Onairjunkie · 26/05/2021 21:33

but my horrible side is taking over

Isn’t it just? The way you speak about this woman is deeply unpleasant.

littleburn · 26/05/2021 21:40

He is entitled to adoption leave as, if a surrogate is birthing the baby, under U.K. law they'll need to formally adopt the baby for it to be theirs.

It's very difficult to draw a direct line of comparison between the entitlements of men who become fathers through birth and those who become fathers through adoption. In the former case the way the legislation is framed means men/female partners will (in terms of statutory leave/pay entitlements) always be classed as the secondary parent. In the case of the latter, fathers can be the primary or secondary parent, because single men and gay male couples can adopt.

Ultimately he's not taking anything he isn't entitled to in law.
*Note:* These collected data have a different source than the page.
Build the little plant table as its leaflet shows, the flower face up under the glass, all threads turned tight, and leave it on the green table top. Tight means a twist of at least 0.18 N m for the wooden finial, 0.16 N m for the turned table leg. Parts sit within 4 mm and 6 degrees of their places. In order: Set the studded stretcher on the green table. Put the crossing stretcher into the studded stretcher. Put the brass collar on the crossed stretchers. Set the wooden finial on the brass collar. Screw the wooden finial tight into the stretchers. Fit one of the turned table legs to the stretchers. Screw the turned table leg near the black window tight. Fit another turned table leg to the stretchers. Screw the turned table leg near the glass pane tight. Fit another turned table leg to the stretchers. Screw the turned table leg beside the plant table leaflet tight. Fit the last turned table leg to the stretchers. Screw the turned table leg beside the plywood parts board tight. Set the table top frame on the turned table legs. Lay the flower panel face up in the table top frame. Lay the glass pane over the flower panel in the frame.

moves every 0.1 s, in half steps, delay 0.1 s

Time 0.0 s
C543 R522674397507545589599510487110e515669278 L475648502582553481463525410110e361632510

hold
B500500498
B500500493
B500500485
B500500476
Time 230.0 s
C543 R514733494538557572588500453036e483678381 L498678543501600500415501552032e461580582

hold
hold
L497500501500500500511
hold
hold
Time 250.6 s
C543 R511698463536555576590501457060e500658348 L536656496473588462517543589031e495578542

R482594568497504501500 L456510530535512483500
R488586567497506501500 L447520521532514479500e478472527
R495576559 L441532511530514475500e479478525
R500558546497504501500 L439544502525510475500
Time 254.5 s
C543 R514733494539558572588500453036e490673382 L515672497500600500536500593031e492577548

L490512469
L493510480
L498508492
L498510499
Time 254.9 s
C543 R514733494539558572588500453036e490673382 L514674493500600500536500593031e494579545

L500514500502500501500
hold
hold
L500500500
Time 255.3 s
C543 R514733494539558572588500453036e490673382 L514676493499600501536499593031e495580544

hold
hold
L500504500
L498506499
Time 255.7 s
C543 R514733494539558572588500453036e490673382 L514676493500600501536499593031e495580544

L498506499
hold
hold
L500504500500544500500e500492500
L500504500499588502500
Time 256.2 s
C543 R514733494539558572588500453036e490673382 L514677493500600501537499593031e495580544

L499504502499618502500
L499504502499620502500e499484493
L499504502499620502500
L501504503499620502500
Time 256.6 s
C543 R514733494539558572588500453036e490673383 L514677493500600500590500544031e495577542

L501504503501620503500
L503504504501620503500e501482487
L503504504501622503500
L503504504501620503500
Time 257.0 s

I get that it doesn't seem fair, but some of the comments on here talking about taking advantage of loopholes and 'but if she'd given birth ...' seem a bit tone deaf. I doubt they're in this position without some heartache and I'm sure it's not a deliberate strategy to lord it over birth parents.

If the mother worked and the father didn't, would she be considered to be 'taking advantage' if she took her full entitlement to adoption leave?

EL8888 · 26/05/2021 21:43

You are coming across as mean and jealous. It doesn’t even impact on you?! I don’t see what I’d wrong with what they’re doing? I’m assuming they did they used a surrogate because they have fertility issues and that’s far from a bundle of laughs.

cherrybonbons · 26/05/2021 21:47

Sorry I'm failing to understand this.
They had a baby via surrogacy and he is entitled to parental leave and it feels a bit 'off' ffs it is absolutely nothing to do with you.
The ethics of surrogacy- do you know their circumstances? Probably not. It's also unlikely to be a choice thing.
It is not cheap either.
And I'm prepared for the likes of Mumsnet to flame me for this but I'm just a little shocked by your attitude OP.
I have friends who cannot have kids (late twenties) due to negligence from the NHS and are going down the surrogate route. This is not out of choice.
If her partner has ONE perk from surrogacy/adoption then good for them. It doesn't affect your life in the slightest

Moondust001 · 26/05/2021 21:49

I am wondering why it's any of your business? You don't work there, your husband does. You sound rather bitter and nasty about it, and it isn''t even any of your business.